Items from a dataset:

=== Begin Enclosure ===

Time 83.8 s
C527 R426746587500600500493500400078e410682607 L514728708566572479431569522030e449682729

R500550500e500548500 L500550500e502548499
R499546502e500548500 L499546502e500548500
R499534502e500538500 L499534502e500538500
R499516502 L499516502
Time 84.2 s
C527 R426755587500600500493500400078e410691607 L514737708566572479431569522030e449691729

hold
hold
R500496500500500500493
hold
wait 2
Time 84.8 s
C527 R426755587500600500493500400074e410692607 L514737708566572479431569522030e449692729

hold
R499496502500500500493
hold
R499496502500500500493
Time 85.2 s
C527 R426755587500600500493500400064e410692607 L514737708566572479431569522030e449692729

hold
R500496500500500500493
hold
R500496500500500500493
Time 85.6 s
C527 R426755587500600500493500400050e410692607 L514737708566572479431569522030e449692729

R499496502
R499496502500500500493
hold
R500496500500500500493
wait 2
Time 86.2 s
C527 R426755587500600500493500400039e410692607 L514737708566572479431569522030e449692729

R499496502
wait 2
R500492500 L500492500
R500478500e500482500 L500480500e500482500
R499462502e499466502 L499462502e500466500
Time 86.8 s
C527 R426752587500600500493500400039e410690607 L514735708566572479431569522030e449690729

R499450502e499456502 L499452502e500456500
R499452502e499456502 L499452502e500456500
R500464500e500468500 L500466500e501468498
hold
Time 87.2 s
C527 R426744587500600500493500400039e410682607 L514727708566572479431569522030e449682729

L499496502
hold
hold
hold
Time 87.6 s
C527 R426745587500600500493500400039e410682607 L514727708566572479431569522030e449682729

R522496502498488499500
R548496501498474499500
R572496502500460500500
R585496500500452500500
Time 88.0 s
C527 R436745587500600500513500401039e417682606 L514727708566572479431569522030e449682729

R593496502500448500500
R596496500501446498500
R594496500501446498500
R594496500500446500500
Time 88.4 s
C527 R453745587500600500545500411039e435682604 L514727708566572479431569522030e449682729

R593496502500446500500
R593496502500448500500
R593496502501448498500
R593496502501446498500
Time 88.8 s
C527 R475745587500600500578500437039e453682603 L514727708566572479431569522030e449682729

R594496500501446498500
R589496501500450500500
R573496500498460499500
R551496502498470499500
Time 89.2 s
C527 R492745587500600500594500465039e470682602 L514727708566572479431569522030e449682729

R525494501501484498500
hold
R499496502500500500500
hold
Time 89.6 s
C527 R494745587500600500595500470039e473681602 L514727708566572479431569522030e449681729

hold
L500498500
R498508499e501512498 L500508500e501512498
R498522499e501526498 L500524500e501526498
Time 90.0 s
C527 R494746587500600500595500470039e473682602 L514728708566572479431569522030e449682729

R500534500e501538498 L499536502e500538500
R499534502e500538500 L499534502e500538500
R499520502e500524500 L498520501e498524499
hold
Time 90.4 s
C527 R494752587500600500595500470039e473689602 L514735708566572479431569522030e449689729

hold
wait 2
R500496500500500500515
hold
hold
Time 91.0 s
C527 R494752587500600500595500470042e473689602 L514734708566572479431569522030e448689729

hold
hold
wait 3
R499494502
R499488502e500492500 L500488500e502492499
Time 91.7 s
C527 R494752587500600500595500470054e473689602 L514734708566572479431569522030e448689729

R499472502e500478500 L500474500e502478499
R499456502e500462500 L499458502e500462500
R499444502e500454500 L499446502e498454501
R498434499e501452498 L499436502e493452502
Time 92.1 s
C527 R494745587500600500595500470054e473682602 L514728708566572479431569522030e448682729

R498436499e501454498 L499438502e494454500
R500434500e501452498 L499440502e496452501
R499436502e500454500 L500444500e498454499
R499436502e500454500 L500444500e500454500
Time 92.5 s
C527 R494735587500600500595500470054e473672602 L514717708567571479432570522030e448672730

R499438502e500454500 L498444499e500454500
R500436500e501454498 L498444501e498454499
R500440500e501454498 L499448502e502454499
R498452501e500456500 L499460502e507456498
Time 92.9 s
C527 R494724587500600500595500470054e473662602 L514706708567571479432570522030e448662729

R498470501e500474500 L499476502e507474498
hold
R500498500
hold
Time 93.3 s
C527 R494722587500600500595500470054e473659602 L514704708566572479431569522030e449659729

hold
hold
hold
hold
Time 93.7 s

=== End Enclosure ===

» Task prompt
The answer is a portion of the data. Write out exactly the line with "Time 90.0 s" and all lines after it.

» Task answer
Time 90.0 s
C527 R494746587500600500595500470039e473682602 L514728708566572479431569522030e449682729

R500534500e501538498 L499536502e500538500
R499534502e500538500 L499534502e500538500
R499520502e500524500 L498520501e498524499
hold
Time 90.4 s
C527 R494752587500600500595500470039e473689602 L514735708566572479431569522030e449689729

hold
wait 2
R500496500500500500515
hold
hold
Time 91.0 s
C527 R494752587500600500595500470042e473689602 L514734708566572479431569522030e448689729

hold
hold
wait 3
R499494502
R499488502e500492500 L500488500e502492499
Time 91.7 s
C527 R494752587500600500595500470054e473689602 L514734708566572479431569522030e448689729

R499472502e500478500 L500474500e502478499
R499456502e500462500 L499458502e500462500
R499444502e500454500 L499446502e498454501
R498434499e501452498 L499436502e493452502
Time 92.1 s
C527 R494745587500600500595500470054e473682602 L514728708566572479431569522030e448682729

R498436499e501454498 L499438502e494454500
R500434500e501452498 L499440502e496452501
R499436502e500454500 L500444500e498454499
R499436502e500454500 L500444500e500454500
Time 92.5 s
C527 R494735587500600500595500470054e473672602 L514717708567571479432570522030e448672730

R499438502e500454500 L498444499e500454500
R500436500e501454498 L498444501e498454499
R500440500e501454498 L499448502e502454499
R498452501e500456500 L499460502e507456498
Time 92.9 s
C527 R494724587500600500595500470054e473662602 L514706708567571479432570522030e448662729

R498470501e500474500 L499476502e507474498
hold
R500498500
hold
Time 93.3 s
C527 R494722587500600500595500470054e473659602 L514704708566572479431569522030e449659729

hold
hold
hold
hold
Time 93.7 s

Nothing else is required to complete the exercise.